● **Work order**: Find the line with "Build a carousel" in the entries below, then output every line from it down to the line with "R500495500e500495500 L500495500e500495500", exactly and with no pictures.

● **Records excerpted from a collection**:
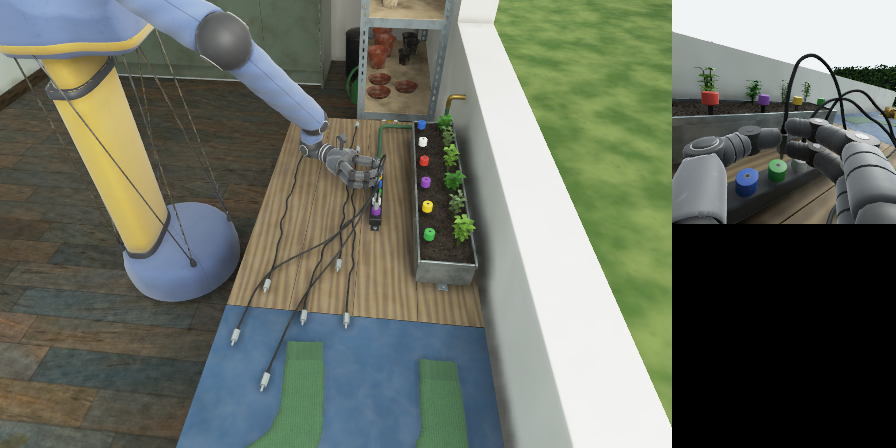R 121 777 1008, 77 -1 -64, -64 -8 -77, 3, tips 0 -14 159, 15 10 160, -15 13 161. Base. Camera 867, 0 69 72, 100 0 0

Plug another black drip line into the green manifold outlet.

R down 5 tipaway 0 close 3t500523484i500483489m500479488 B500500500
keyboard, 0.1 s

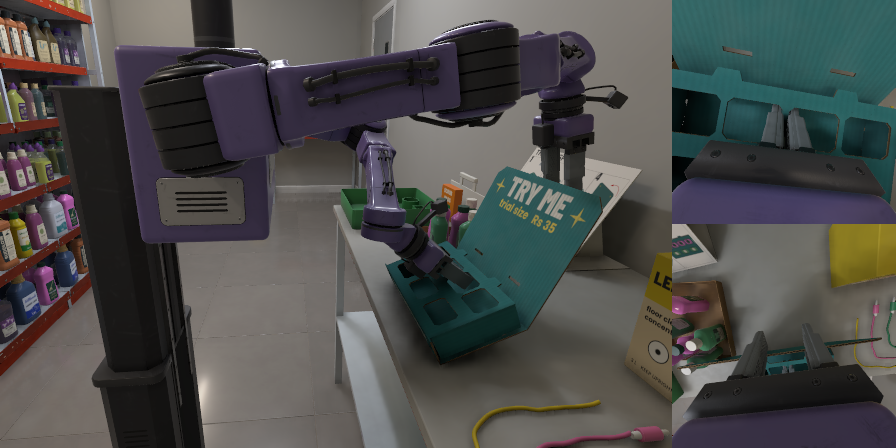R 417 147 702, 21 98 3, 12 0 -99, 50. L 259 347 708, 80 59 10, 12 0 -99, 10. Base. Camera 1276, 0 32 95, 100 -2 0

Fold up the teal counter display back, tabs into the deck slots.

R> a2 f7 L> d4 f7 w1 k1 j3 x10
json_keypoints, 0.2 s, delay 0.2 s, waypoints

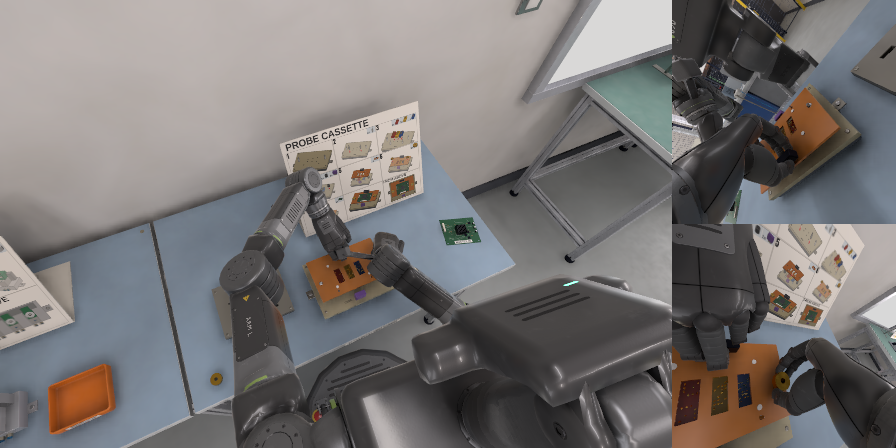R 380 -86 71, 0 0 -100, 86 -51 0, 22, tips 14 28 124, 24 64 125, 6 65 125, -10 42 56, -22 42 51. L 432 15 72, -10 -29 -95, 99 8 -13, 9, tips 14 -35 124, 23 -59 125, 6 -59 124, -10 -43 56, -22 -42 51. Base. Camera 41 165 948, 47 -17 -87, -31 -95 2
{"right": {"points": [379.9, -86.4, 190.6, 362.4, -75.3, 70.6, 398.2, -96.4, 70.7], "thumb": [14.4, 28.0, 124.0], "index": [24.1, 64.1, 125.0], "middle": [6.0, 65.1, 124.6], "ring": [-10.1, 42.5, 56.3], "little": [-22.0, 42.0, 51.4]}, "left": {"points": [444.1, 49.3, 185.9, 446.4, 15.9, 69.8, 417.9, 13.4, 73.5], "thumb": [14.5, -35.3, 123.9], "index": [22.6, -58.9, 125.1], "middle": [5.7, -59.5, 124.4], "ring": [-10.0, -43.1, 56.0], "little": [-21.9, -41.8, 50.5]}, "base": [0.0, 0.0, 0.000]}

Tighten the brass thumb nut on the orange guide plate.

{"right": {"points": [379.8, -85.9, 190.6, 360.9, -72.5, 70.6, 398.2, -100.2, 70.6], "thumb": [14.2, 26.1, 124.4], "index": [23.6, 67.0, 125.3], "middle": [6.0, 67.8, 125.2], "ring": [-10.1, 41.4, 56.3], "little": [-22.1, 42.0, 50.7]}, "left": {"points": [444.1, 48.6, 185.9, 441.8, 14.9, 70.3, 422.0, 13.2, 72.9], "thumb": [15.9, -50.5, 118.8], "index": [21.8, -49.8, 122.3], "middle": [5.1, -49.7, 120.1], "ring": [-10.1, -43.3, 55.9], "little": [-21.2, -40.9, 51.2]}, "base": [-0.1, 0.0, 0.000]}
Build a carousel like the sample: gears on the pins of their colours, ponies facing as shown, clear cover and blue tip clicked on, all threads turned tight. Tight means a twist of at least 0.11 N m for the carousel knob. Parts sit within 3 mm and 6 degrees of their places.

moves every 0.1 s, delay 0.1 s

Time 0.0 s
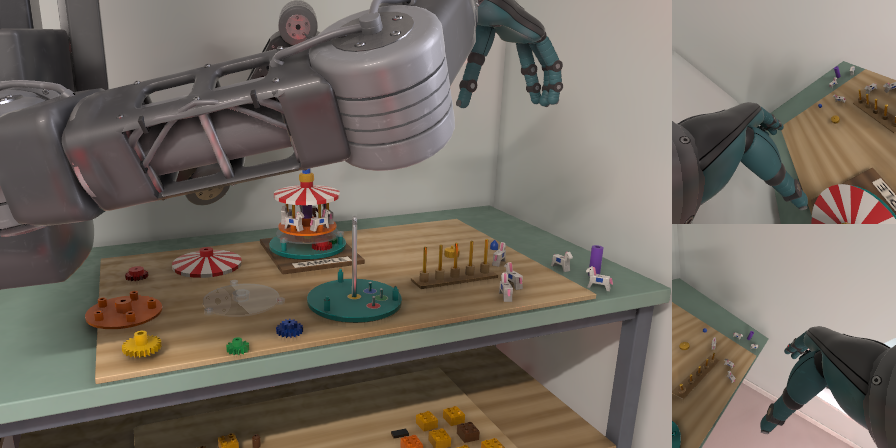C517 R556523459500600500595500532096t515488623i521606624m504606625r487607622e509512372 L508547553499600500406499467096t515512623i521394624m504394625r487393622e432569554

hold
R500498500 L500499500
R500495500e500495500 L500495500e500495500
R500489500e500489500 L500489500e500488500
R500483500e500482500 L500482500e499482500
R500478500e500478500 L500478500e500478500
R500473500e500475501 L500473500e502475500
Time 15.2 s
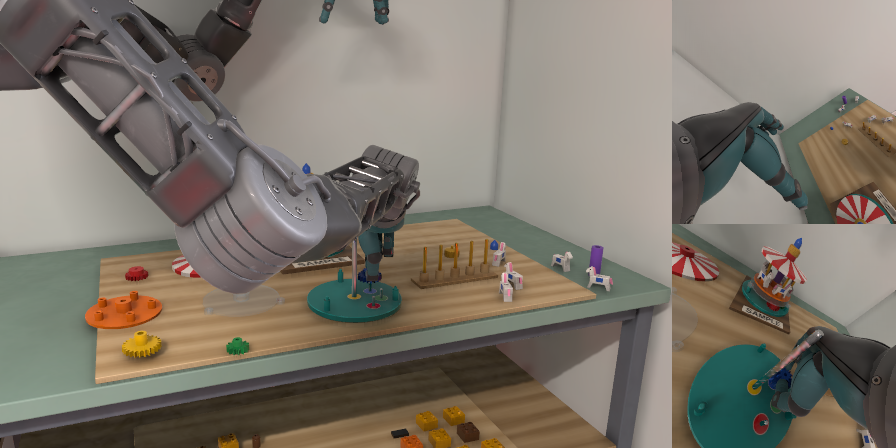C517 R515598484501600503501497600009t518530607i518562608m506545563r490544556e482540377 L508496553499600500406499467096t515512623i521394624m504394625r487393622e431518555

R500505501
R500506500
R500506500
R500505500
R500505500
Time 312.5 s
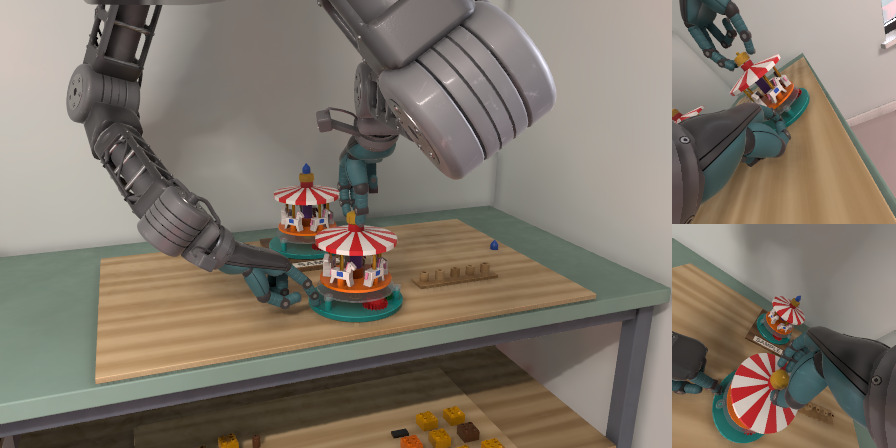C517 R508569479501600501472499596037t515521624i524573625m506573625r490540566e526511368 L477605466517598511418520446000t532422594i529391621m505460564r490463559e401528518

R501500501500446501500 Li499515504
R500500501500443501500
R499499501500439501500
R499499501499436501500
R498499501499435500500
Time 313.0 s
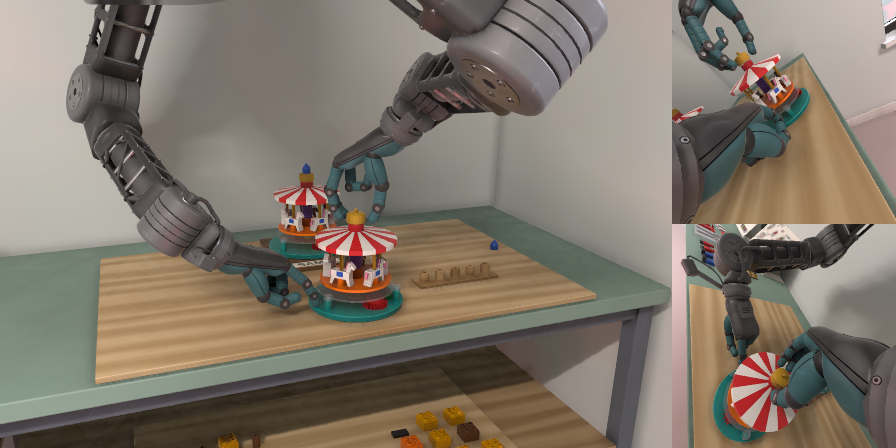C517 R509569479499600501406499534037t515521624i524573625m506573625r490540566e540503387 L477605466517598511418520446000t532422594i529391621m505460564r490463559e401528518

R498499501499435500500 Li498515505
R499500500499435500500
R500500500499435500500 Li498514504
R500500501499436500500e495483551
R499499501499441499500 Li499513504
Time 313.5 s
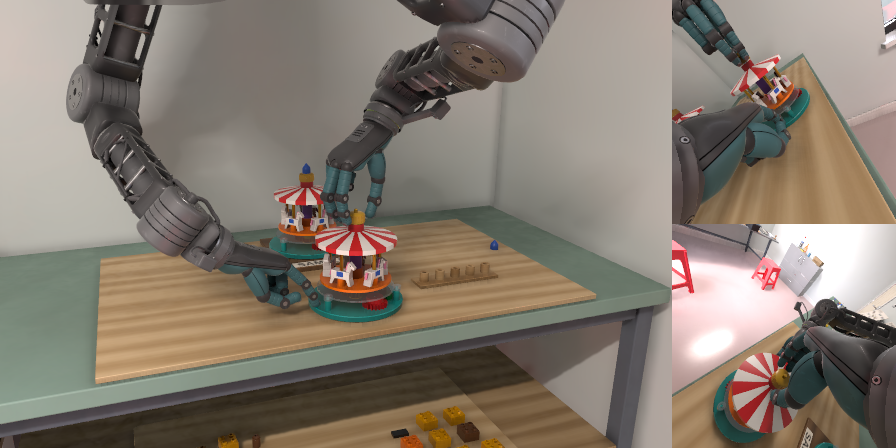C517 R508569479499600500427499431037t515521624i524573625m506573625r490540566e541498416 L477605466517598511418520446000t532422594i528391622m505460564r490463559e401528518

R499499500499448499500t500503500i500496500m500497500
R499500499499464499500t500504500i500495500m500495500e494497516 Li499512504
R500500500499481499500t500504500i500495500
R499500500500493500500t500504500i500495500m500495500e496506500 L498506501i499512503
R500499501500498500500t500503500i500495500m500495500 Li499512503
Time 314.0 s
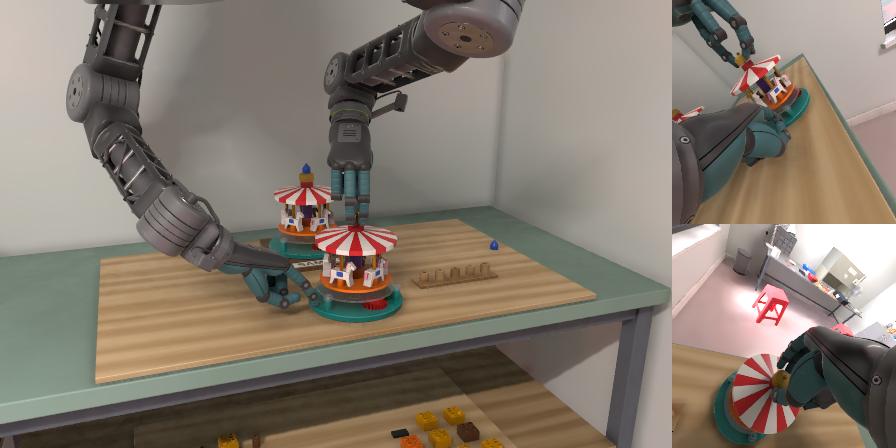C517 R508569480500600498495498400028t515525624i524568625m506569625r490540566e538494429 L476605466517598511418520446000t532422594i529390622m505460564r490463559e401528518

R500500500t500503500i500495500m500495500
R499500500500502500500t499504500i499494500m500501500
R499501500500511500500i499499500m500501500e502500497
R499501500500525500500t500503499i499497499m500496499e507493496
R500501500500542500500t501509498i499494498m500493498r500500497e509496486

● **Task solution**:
Build a carousel like the sample: gears on the pins of their colours, ponies facing as shown, clear cover and blue tip clicked on, all threads turned tight. Tight means a twist of at least 0.11 N m for the carousel knob. Parts sit within 3 mm and 6 degrees of their places.

moves every 0.1 s, delay 0.1 s

Time 0.0 s
C517 R556523459500600500595500532096t515488623i521606624m504606625r487607622e509512372 L508547553499600500406499467096t515512623i521394624m504394625r487393622e432569554

hold
R500498500 L500499500
R500495500e500495500 L500495500e500495500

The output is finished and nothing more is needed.